Historically it was not uncommon for beds to be rented out to multiple people.
The word for this type of boarding is “flophouse.”
This is the type of place one might be “waiting for the other shoe to drop.” Which carries a variety of potential meanings in this moment of AI.
Tangentially related: Mack and the boys lived in the “Palace Flophouse and Grill” in Cannery Row.
I suppose I must have looked up flophouse when reading all the Steinbeck I could get my hands on and it’s stuck w me.
It is unfortunately still common practice among irregular agricultural workers in many parts of the world (I’m Italian so I definitely remember news about busts in southern Italy)
Yeah there are good accounts of this in Down and Out in Paris and London and also one of Hemingway's books - forgot which one.
High usage seems to change the economics. The author of the article had a payback period of about 14 months which is excellent by any standards and an order of magnitude better than rent vs buy for a house in most places.
I’m not usually one to ask this because learning to do a thing can be fun, but why exactly have you spent 25 thousand dollars on getting an LLM someone else made to answer maths exam questions?

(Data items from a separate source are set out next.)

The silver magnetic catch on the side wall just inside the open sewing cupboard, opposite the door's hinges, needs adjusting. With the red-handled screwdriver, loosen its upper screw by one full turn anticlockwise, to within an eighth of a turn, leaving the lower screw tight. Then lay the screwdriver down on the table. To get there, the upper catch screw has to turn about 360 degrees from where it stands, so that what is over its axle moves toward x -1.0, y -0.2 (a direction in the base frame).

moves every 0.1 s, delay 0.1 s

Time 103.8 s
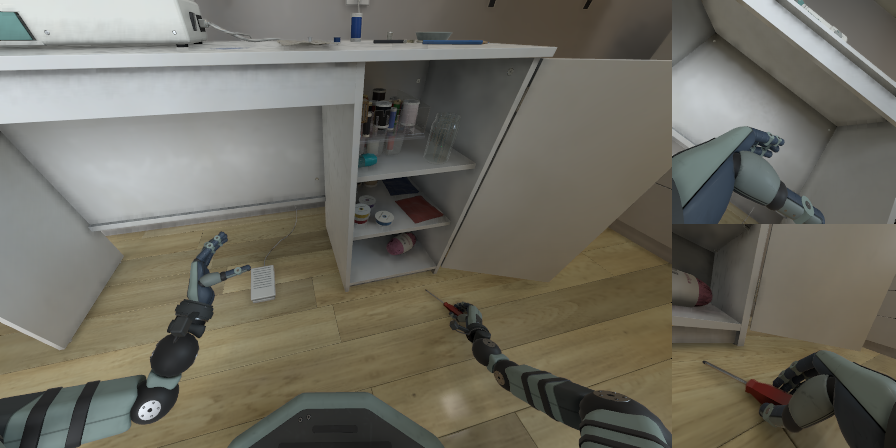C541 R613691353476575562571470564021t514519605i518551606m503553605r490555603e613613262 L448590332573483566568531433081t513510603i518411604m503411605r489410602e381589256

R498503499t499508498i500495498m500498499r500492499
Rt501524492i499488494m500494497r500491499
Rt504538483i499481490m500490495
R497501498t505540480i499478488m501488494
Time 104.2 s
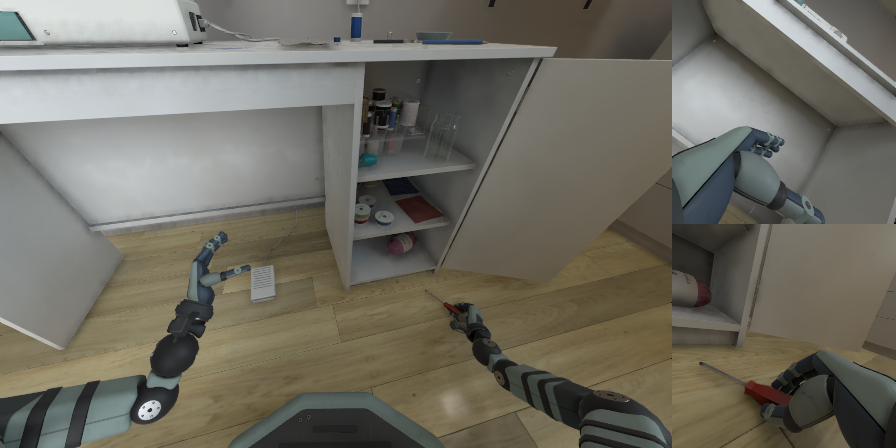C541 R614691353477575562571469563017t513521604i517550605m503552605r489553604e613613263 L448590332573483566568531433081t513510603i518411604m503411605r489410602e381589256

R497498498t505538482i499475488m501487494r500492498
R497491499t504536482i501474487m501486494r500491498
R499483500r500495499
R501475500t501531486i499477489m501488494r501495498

The cost is obviously not that big of factor for OP as it might be for others. It's actually refreshing to hear the candid viewpoint that he expresses here.
25k is definitely a lot but I did the risk analysis and I figured worst case I would lose a 1000-2000 after a year of playing around with it, so I look at it more like renting (I'm going to keep the Macbook Pro no matter what since I needed a new one).
Nitpicking, but the worst case of spending $25k is unforeseen circumstances that write off the entire asset. I don’t think -$2000 is a conservative enough figure for standard depreciation either (a lot can happen in a year)
I wouldn't call this nitpicking. This is how people who are careful with money think. I learned embarrassingly late to stop justifying purchases by making predictions about future returns. I treat everything as having zero value as soon as I purchase it. Thinking otherwise is, for me, always a dangerous rationalization -- always a craving that's trying to outmaneuver sense.
Either I don't understand the used apple market.. or I agree this is crazy. Someone spends $25k on new hardware, waits a year, and expects to sell it for $23k? Unless the ram issues save him, and cost of new goes up, I don't see how that was going to work.
Well, Apple is literally not offering the M3 512GB studios currently. You can’t even back order one.
They are selling on EBay for over $20k, used.
It’s hard to know if any of these eBay listing are real or actual sales. Lots of scams.
The ones sold for $25k from established sellers are legit. Filter by "sold."
The 0-reputation account in Spain selling an M3U 512GB for $4200 is 100% fraud.